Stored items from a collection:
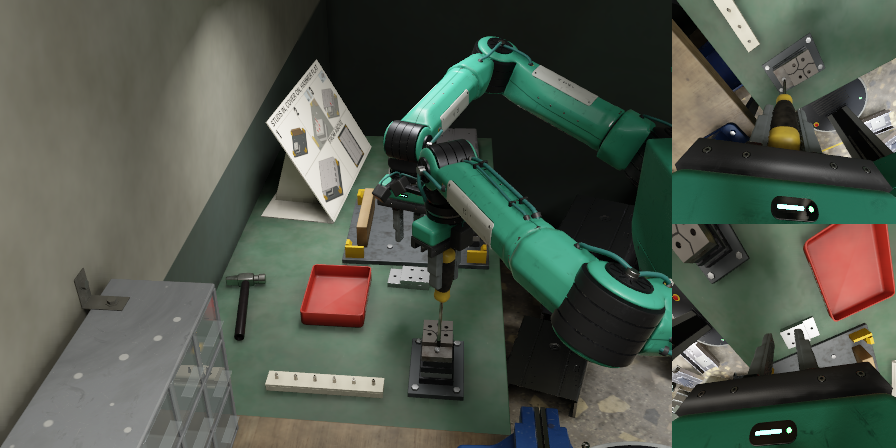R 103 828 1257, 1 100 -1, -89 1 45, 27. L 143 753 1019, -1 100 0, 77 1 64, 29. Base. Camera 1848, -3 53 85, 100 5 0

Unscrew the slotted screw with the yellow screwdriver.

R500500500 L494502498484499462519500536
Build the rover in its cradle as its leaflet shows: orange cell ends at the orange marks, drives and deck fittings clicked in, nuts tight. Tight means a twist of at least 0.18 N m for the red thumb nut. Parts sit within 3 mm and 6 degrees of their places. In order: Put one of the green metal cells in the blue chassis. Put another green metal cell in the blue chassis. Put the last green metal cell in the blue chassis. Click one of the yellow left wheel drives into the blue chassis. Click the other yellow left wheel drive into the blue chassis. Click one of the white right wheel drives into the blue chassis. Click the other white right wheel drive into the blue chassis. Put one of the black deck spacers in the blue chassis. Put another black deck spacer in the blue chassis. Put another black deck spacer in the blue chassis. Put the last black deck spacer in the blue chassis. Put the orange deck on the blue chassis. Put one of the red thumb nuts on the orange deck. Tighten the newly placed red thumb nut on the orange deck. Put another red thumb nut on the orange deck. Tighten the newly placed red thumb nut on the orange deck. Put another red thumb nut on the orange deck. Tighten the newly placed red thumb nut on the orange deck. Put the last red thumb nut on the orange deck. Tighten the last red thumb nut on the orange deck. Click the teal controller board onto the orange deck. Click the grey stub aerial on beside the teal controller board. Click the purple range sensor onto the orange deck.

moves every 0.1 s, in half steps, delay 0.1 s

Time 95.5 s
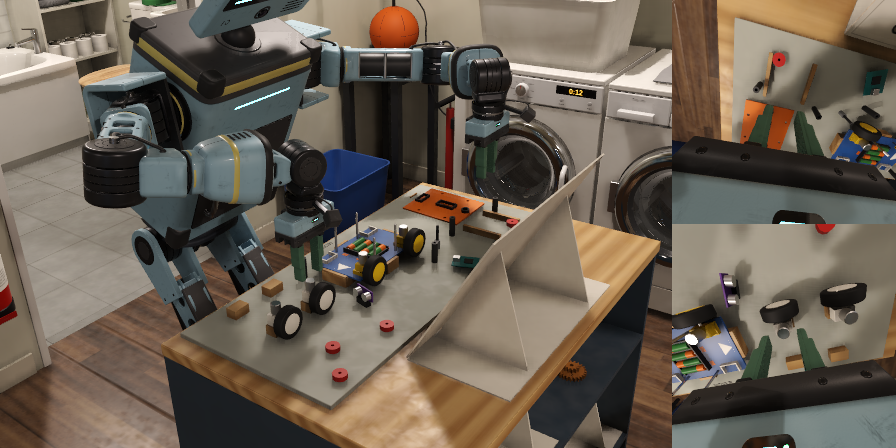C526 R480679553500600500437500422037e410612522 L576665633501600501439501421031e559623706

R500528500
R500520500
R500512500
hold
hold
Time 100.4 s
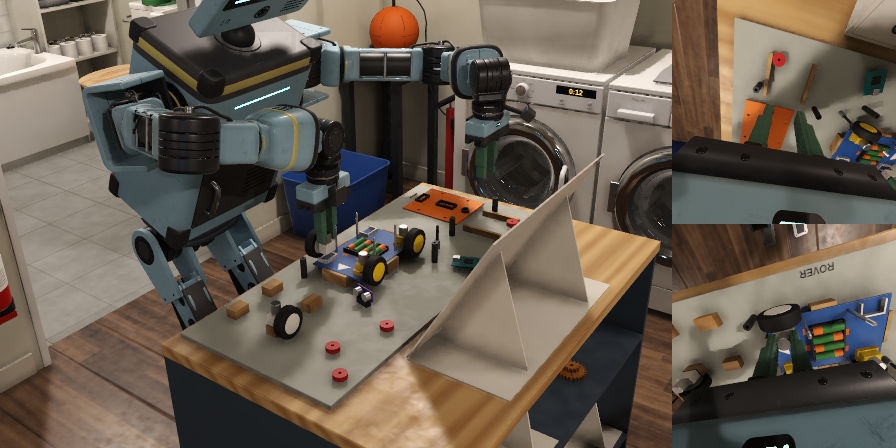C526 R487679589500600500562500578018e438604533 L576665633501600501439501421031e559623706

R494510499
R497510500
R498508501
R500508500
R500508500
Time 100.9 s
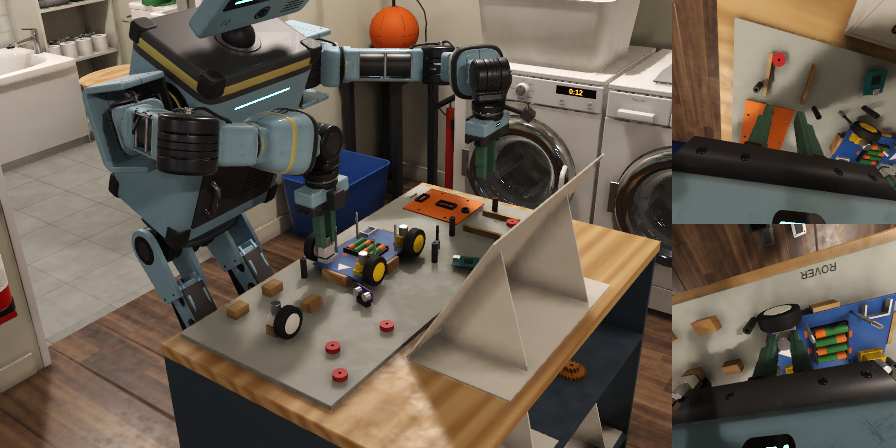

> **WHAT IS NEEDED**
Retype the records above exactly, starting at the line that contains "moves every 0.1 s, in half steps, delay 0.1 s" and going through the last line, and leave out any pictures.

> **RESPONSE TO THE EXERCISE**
moves every 0.1 s, in half steps, delay 0.1 s

Time 95.5 s
C526 R480679553500600500437500422037e410612522 L576665633501600501439501421031e559623706

R500528500
R500520500
R500512500
hold
hold
Time 100.4 s
C526 R487679589500600500562500578018e438604533 L576665633501600501439501421031e559623706

R494510499
R497510500
R498508501
R500508500
R500508500
Time 100.9 s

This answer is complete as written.